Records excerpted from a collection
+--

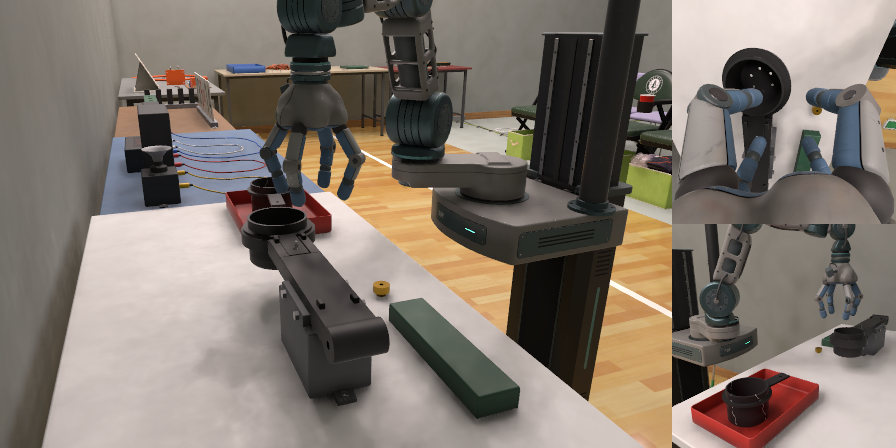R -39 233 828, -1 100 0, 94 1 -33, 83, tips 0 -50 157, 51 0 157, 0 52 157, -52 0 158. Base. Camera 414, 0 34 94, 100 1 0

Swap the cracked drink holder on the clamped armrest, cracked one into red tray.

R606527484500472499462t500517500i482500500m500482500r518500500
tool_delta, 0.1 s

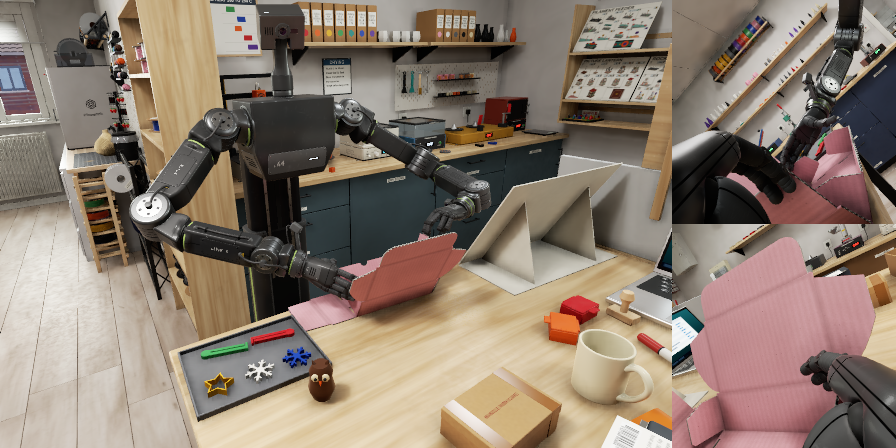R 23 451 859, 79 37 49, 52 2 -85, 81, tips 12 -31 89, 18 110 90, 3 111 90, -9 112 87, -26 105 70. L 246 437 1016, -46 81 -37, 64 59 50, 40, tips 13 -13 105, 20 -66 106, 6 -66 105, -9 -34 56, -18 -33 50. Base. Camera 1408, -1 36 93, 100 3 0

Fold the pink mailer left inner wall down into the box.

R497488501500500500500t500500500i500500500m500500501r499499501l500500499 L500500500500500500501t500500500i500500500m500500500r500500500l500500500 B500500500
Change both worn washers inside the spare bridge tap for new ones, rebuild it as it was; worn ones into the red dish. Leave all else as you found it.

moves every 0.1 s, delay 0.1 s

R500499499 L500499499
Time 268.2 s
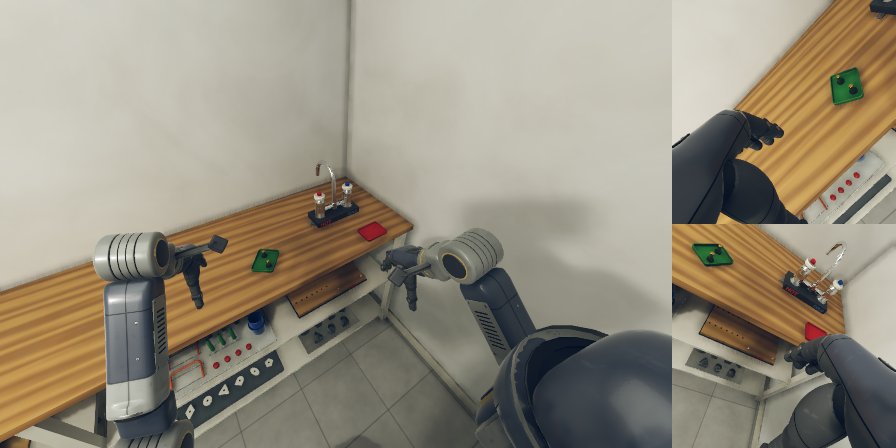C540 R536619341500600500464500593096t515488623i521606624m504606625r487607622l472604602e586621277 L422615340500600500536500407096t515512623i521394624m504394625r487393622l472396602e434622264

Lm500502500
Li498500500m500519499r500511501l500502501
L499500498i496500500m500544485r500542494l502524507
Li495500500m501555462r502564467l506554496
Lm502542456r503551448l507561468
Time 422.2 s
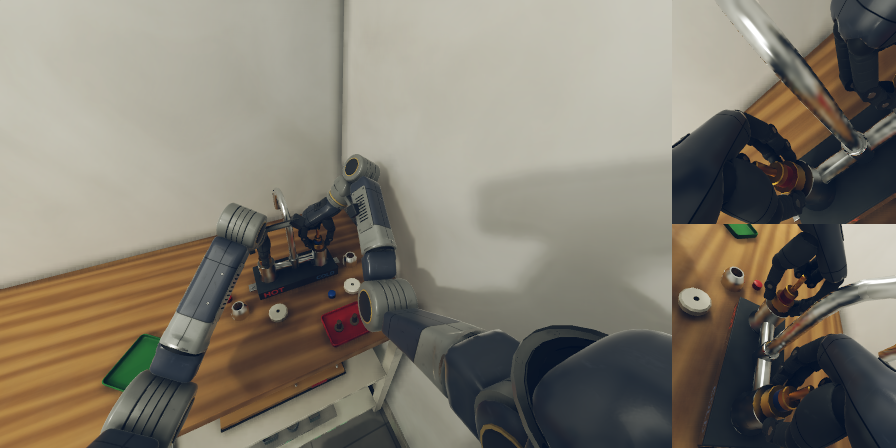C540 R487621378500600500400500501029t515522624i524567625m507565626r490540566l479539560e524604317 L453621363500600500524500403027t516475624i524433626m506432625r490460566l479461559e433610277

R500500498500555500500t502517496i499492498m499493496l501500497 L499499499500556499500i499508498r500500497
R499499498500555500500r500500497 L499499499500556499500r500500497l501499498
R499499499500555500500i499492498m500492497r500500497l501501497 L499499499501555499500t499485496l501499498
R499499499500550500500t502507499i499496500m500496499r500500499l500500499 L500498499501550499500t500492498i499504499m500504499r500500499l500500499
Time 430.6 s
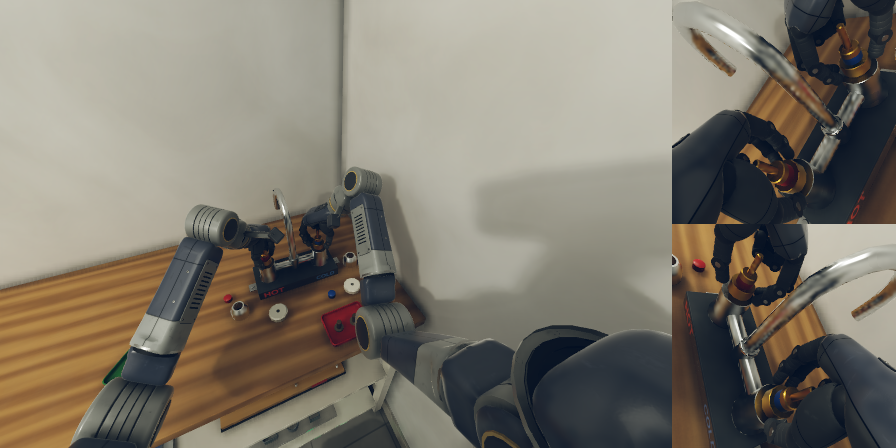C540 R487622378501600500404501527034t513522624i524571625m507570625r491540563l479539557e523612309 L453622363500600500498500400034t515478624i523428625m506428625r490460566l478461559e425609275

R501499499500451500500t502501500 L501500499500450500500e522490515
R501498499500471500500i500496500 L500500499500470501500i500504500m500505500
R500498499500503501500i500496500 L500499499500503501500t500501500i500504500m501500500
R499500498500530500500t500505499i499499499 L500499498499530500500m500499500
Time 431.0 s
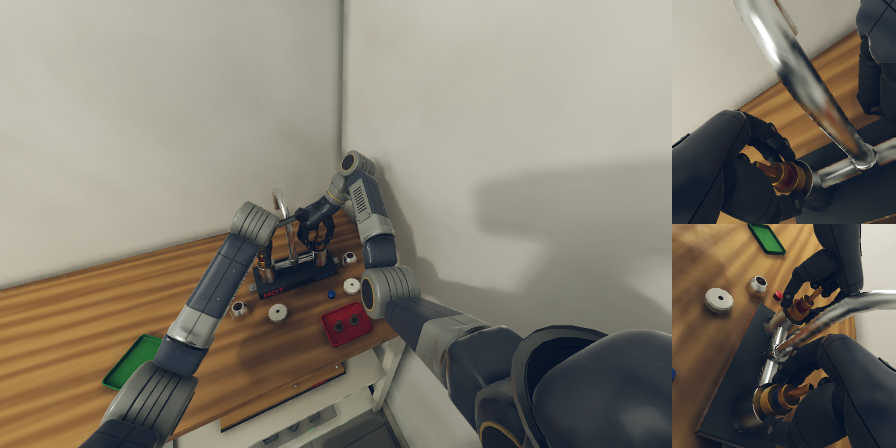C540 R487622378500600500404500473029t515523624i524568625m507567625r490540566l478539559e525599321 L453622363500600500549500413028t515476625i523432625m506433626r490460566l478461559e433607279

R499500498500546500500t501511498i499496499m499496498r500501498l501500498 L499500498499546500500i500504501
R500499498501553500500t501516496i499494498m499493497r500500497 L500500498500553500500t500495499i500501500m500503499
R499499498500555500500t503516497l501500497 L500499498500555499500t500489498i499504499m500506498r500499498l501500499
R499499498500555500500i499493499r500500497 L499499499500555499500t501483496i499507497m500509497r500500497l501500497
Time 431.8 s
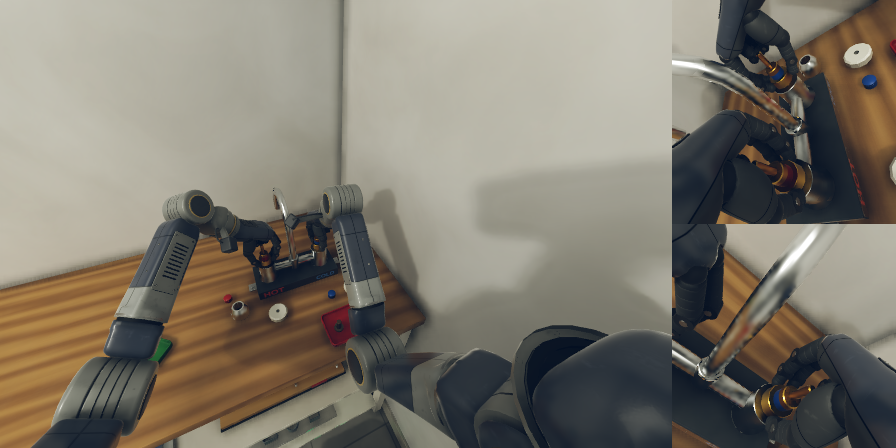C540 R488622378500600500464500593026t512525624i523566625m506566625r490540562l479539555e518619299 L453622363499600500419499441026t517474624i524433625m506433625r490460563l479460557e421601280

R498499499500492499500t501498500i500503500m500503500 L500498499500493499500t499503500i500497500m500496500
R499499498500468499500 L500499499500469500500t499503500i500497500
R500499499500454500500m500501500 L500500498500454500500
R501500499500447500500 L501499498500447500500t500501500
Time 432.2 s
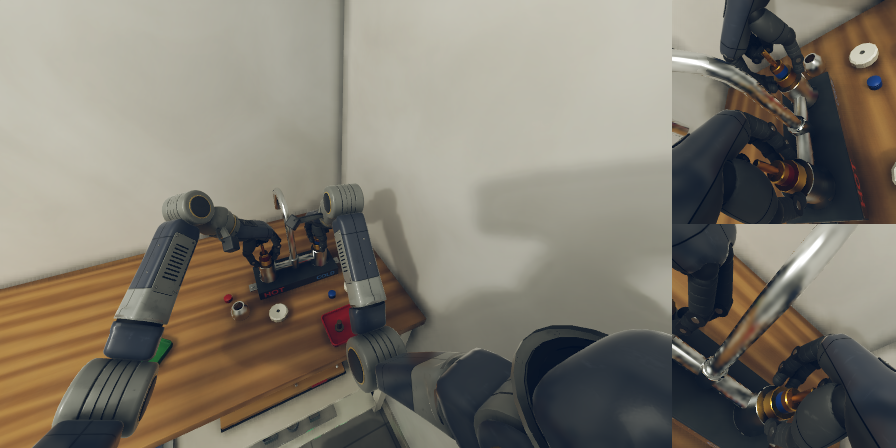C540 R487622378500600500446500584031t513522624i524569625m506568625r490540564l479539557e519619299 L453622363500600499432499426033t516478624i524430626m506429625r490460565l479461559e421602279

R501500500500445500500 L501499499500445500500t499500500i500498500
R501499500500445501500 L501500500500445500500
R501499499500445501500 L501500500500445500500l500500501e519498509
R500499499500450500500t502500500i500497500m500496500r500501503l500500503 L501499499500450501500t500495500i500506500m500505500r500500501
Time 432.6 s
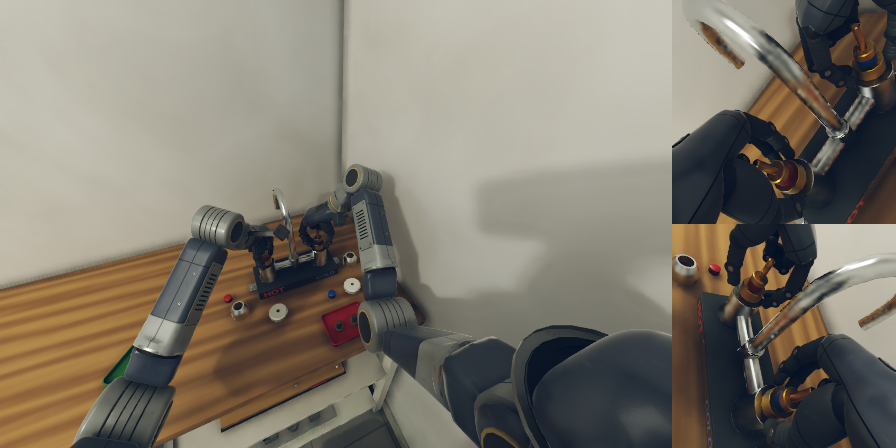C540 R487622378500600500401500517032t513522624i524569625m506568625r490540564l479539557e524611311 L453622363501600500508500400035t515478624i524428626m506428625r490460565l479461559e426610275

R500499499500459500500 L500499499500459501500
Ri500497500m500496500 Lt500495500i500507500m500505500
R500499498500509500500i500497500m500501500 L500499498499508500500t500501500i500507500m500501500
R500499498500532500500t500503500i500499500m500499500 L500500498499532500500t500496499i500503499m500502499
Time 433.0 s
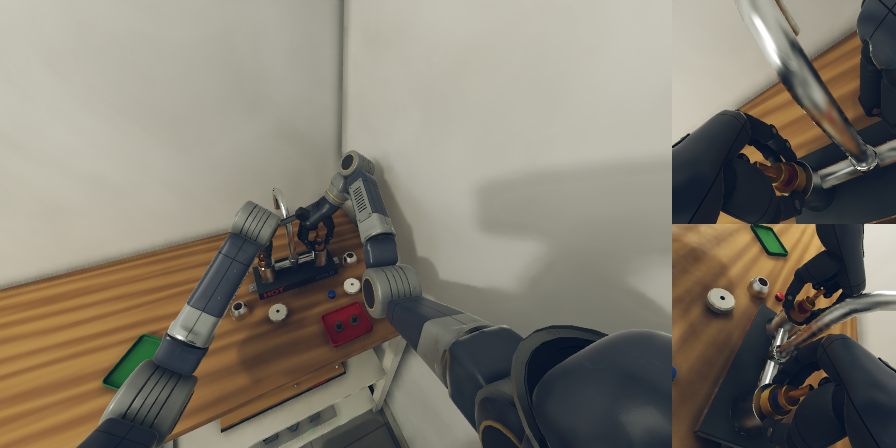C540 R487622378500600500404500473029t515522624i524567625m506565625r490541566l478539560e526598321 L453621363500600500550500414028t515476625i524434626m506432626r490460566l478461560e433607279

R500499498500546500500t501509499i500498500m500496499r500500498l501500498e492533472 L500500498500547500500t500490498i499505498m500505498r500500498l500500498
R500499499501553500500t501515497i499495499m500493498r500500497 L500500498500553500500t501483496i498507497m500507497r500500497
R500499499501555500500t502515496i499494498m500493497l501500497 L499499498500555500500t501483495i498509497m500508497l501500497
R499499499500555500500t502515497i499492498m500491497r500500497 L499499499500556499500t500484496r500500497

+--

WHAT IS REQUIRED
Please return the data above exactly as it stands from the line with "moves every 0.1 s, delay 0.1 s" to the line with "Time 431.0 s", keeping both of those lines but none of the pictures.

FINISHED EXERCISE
moves every 0.1 s, delay 0.1 s

R500499499 L500499499
Time 268.2 s
C540 R536619341500600500464500593096t515488623i521606624m504606625r487607622l472604602e586621277 L422615340500600500536500407096t515512623i521394624m504394625r487393622l472396602e434622264

Lm500502500
Li498500500m500519499r500511501l500502501
L499500498i496500500m500544485r500542494l502524507
Li495500500m501555462r502564467l506554496
Lm502542456r503551448l507561468
Time 422.2 s
C540 R487621378500600500400500501029t515522624i524567625m507565626r490540566l479539560e524604317 L453621363500600500524500403027t516475624i524433626m506432625r490460566l479461559e433610277

R500500498500555500500t502517496i499492498m499493496l501500497 L499499499500556499500i499508498r500500497
R499499498500555500500r500500497 L499499499500556499500r500500497l501499498
R499499499500555500500i499492498m500492497r500500497l501501497 L499499499501555499500t499485496l501499498
R499499499500550500500t502507499i499496500m500496499r500500499l500500499 L500498499501550499500t500492498i499504499m500504499r500500499l500500499
Time 430.6 s
C540 R487622378501600500404501527034t513522624i524571625m507570625r491540563l479539557e523612309 L453622363500600500498500400034t515478624i523428625m506428625r490460566l478461559e425609275

R501499499500451500500t502501500 L501500499500450500500e522490515
R501498499500471500500i500496500 L500500499500470501500i500504500m500505500
R500498499500503501500i500496500 L500499499500503501500t500501500i500504500m501500500
R499500498500530500500t500505499i499499499 L500499498499530500500m500499500
Time 431.0 s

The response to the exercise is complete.